За окном зажглись натриевые лампы уличных фонарей, но они не смогли отогнать ночь.

— Вероятно, Реджина не обратилась в полицию и не выдвинула обвинения против Хоффрица, потому что ей нравилось такое обращение?

— Вероятно.

— Он так ее запрограммировал, что ей нравилось.

— Вероятно.

— Опыт, накопленный с первыми четырьмя девушками, не пропал зря.

— Да.

— Он потерял над ними контроль, но понял, в чем его ошибка. И еще до того, как Реджина попала под его влияние, модифицировал свой метод с тем, чтобы удерживать ее железной хваткой. — Дэн чувствовал, что должен двигаться, сбросить распиравшую его энергию. В пять шагов добрался до книжных стеллажей, вернулся обратно, положил руки на спинку стула. — Теперь при упоминании термина «коррекция поведения» меня будет тошнить.

— Это очень серьезная область исследований, достойное уважения направление психологии. — Мардж вступилась за свою профессию. — Благодаря методам, которые разрабатываются в рамках коррекции поведения, для детей облегчается процесс обучения, и они лучше и на более продолжительное время запоминают полученную информацию. Коррекция поведения помогает нам снижать уровень преступности, лечить больных, создавать более спокойный мир.

Если Дэну не терпелось от разговоров перейти к действиям, то Мардж, похоже, искала облегчения в летаргии. Она еще сильнее вдавилась в спинку кресла. Она привыкла принимать решения, могла найти выход из многих ситуаций, но, похоже, такие монстры, как Хоффриц, были ей не по зубам. И когда сталкивалась с тем, что не могла контролировать, из кадрового военного офицера превращалась в бабушку, которая с радостью бы оказалась в кресле-качалке с чашкой чая с медом в руках.

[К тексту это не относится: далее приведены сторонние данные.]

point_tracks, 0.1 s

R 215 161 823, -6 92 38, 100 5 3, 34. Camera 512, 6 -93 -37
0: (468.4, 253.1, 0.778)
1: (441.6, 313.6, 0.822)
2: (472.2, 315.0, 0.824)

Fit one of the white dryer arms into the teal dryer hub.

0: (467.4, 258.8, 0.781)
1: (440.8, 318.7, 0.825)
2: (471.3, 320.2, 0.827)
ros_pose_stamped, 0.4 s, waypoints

Дэну такая ранимость в ней только нравилась.

Голос ее звучал устало.

— Коррекция поведения и «промывка мозгов» — далеко не одно и то же. «Промывка мозгов» — это извращение коррекции поведения, и Хоффриц не был обыкновенным человеком и не был обыкновенным ученым, а был извращенцем, как в первой, так и во второй ипостаси.

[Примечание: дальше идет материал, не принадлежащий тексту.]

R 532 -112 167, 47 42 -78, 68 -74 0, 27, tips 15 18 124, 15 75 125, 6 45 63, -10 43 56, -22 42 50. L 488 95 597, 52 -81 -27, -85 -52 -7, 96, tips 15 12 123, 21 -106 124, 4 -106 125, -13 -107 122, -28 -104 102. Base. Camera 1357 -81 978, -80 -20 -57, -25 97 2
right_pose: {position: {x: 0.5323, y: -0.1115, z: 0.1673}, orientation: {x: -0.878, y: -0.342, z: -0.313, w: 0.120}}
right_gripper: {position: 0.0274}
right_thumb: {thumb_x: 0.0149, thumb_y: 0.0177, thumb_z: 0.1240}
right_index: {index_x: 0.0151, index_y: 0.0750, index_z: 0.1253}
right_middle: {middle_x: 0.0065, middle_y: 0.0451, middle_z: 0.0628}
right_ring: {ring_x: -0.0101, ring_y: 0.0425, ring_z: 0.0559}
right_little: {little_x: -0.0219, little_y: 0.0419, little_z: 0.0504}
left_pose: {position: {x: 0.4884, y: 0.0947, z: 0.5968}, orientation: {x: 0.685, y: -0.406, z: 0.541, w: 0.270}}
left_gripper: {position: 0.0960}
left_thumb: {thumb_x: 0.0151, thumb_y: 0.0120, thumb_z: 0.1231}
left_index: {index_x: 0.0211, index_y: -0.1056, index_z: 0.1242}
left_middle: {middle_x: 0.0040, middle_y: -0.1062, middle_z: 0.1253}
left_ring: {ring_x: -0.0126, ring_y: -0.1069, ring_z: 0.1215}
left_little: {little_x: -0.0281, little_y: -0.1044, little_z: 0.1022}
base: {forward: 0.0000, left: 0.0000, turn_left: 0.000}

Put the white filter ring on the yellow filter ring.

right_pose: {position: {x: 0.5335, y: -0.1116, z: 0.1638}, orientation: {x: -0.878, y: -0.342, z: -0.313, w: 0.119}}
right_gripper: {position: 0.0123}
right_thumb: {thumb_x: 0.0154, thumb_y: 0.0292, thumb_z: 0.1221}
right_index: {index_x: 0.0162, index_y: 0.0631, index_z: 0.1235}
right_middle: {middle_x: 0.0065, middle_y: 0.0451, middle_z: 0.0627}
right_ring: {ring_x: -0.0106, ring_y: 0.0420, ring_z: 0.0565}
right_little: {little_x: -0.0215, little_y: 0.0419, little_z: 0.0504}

— Реджина до сих пор с ним?

— Не знаю. Последний раз я видела ее более двух лет тому назад, и тогда она была с ним.

— Если она не бросила его после того избиения, полагаю, ничто не заставит ее уйти от него. Так что, скорее всего, она по-прежнему с ним.

— Если только она ему не надоела, — вставила Мардж.

— Судя по тому, что я о нем слышал, ему не может надоесть человек, который боится его и во всем ему подчиняется.

Мардж мрачно кивнула.

Дэн взглянул на часы, торопясь двинуться дальше.

— Вы говорили, что Дилан Маккэффри был блестящим ученым, гением. Вы бы могли сказать такое о Хоффрице?

— Пожалуй. Фактически да. Но его гениальность более черная, извращенная, злая.

— Вроде бы и с Маккэффри та же история.

— Нет, Хоффриц тут даст ему большую фору.

— Но если они начали работать вместе, получая существенное, возможно, неограниченное субсидирование, не сдерживаемые никакими юридическими или моральными ограничениями, комбинация получалась опасной, не так ли?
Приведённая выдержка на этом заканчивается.